AWS Open Source Blog
Advanced Nextcloud Workflows with Amazon Simple Storage Service (Amazon S3)
If you are hosting your own server productivity suite or file storage software, you cannot overlook Nextcloud, an open source platform to store, share and manage files over the web.
In our previous blog post, we demonstrated how to securely connect your Nextcloud server with Amazon Simple Storage Service (Amazon S3), allowing you to scale storage flexibly to the cloud. In this blog post, we build on this idea and demonstrate advanced functionalities and optimizations, such as starting workflows when you upload a file and optimizing your Amazon S3 usage for cost.
Integration with AWS services
If you are using the setup from Part 1 of this blog, then you have successfully extended your Nextcloud to Amazon S3 using the Nextcloud connector for S3. It will allow you to use your Amazon S3 storage as any other Nextcloud storage to share and receive files that are directly transferred to Amazon S3.
However, there are a lot of great features to make even more of this combination, save costs, and stay on top of your data: First, Amazon S3 offers advanced functionalities to optimize costs by helping to place data into different (hot and cold) storage classes that suit your use case. For instance, you can use Amazon S3 lifecycle rules to manage storage lifecycle explicitly or let Amazon S3 Intelligent-Tiering optimize storage classes based on your usage patterns.
Second, the existing integration of Nextcloud with Amazon S3 is an entry point to other services offered by AWS. For instance, file arrivals or changes also allow you to trigger functions or workflows, such as starting AWS Lambda functions to process files managed by Nextcloud or you can use Amazon CloudWatch to monitor files and access.

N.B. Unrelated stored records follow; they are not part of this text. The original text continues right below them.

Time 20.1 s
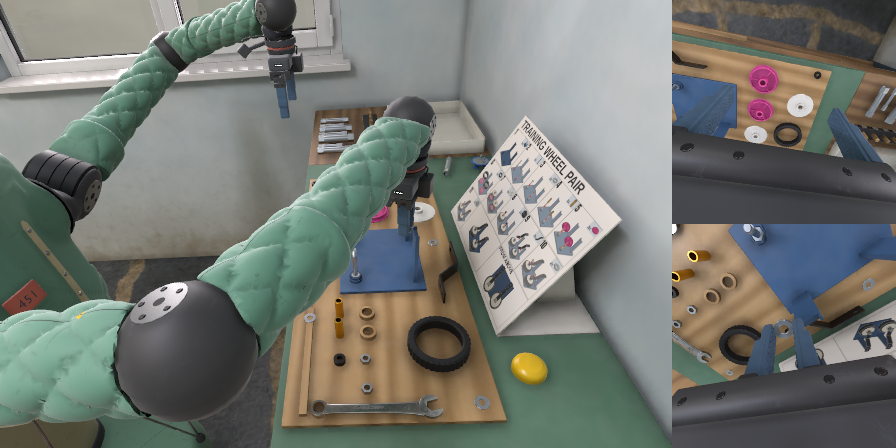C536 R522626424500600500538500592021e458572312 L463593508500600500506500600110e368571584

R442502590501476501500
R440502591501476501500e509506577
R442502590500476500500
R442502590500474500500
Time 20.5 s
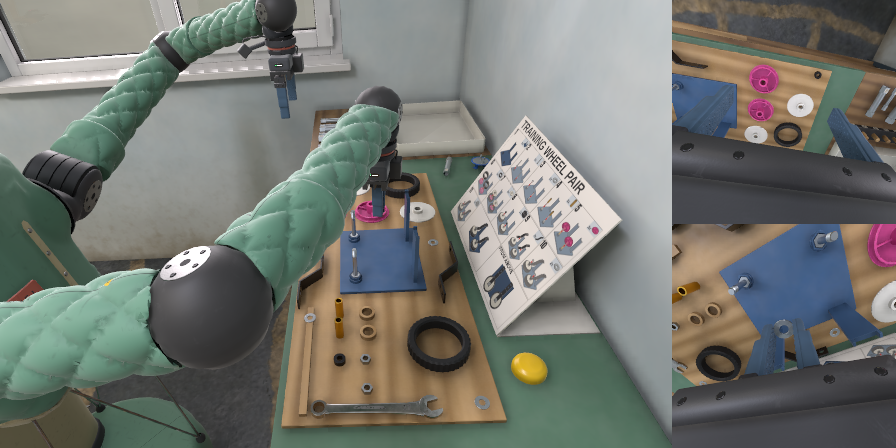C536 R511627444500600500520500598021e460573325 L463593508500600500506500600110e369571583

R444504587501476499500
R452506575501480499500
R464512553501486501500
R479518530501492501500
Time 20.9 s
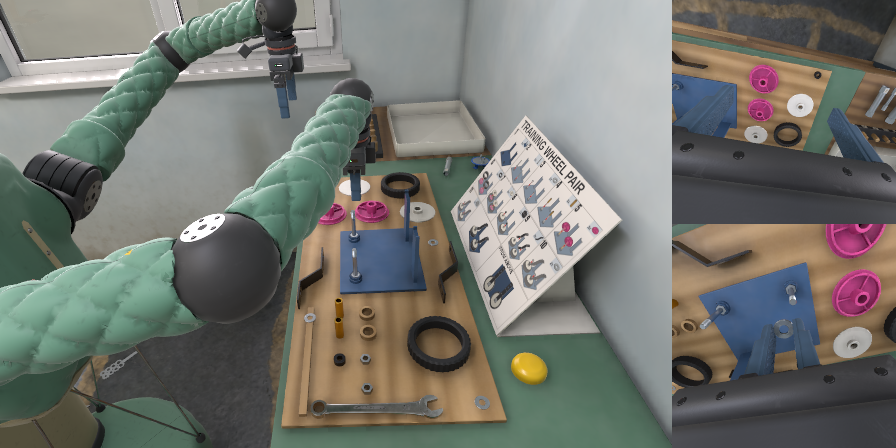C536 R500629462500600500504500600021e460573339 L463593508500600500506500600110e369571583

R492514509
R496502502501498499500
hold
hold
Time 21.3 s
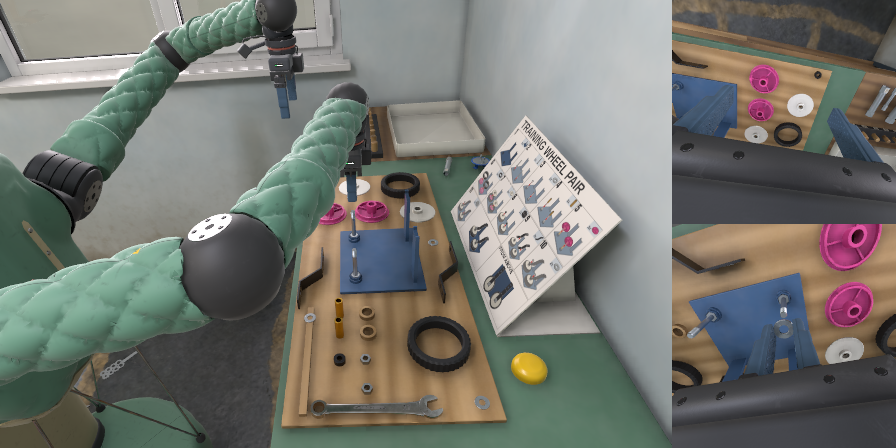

Finally, there are advanced considerations depending on your security needs. For instance, you can use different methods of encryption from Nextcloud, Amazon S3, or AWS Key Management Service (AWS KMS) to encrypt your data on the cloud. Here, we will present these advanced topics in more detail.
Cost & Cost-efficiency optimization
One reason to run your own server and use Amazon S3 as storage is that you only pay for what you use, for as long as you use it. This is often cheaper and less hassle than buying a long-term plan or provisioning the maximum capacity you might need beforehand. This is especially true for use cases where you need a temporary extension of your Nextcloud, not a permanent one. However, in addition to the competitive pay-as-you go prices, there are three features that will help you make the most of Amazon S3 for almost no effort: S3 has a Free Tier offering free base storage, the AWS cost calculator allows you to obtain a cost estimate before you add your data, and S3 Intelligent-Tiering is available to optimize storage classes.
Amazon S3 offers a “free tier” to new users of 5GB or less of storage and including a corresponding amount of monthly access transactions. You can try the setup presented here under the free tier and even run smaller setups entirely for free.
AWS cost calculator
The AWS calculator allows you to quickly obtain a cost estimate. For instance, when selecting a computation for S3 on the website, we can enter the relevant inputs for S3 cost as shown in this image. For illustration, we estimate in the screenshot the cost for storing 10GB of pictures for a month with a reasonable access frequency of 10,000 read and 1,000 write access. This results in a cost estimate of about 24 cents.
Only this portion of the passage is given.